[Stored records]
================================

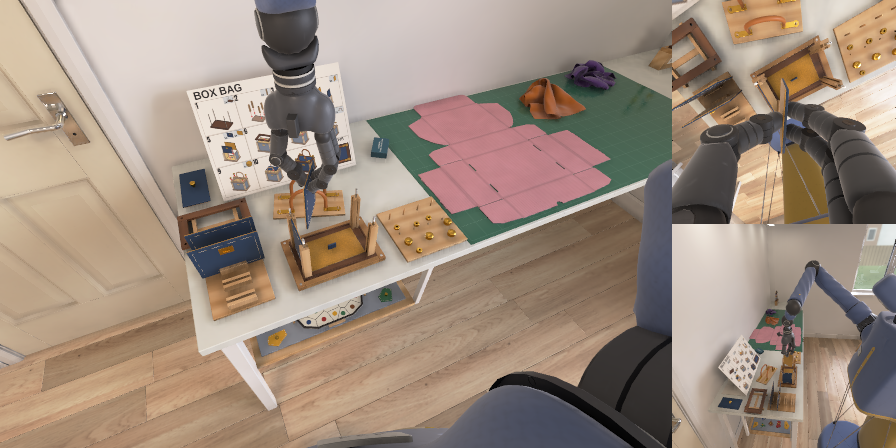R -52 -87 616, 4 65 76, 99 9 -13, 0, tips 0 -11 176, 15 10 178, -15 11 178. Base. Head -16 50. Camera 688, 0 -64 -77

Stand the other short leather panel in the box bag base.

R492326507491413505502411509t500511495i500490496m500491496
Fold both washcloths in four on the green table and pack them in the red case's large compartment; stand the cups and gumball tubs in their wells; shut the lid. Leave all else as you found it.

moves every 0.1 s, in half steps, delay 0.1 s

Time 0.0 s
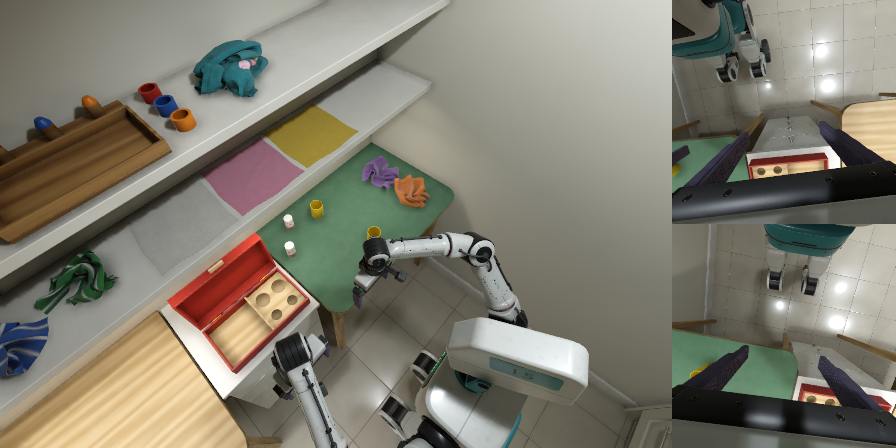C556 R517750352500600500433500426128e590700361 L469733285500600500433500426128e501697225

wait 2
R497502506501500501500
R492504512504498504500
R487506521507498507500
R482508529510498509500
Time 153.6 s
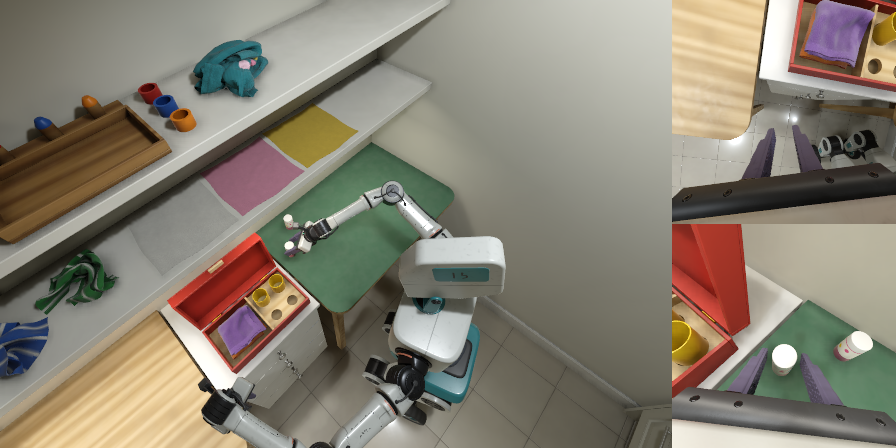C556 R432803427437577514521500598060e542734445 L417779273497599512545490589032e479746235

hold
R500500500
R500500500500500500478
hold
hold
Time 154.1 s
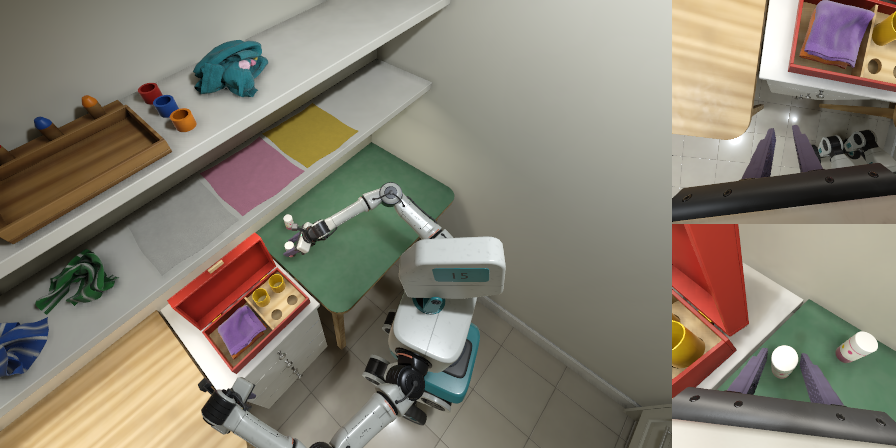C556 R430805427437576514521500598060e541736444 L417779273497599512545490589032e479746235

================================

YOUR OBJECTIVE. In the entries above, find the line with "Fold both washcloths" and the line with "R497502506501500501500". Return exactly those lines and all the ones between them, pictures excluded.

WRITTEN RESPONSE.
Fold both washcloths in four on the green table and pack them in the red case's large compartment; stand the cups and gumball tubs in their wells; shut the lid. Leave all else as you found it.

moves every 0.1 s, in half steps, delay 0.1 s

Time 0.0 s
C556 R517750352500600500433500426128e590700361 L469733285500600500433500426128e501697225

wait 2
R497502506501500501500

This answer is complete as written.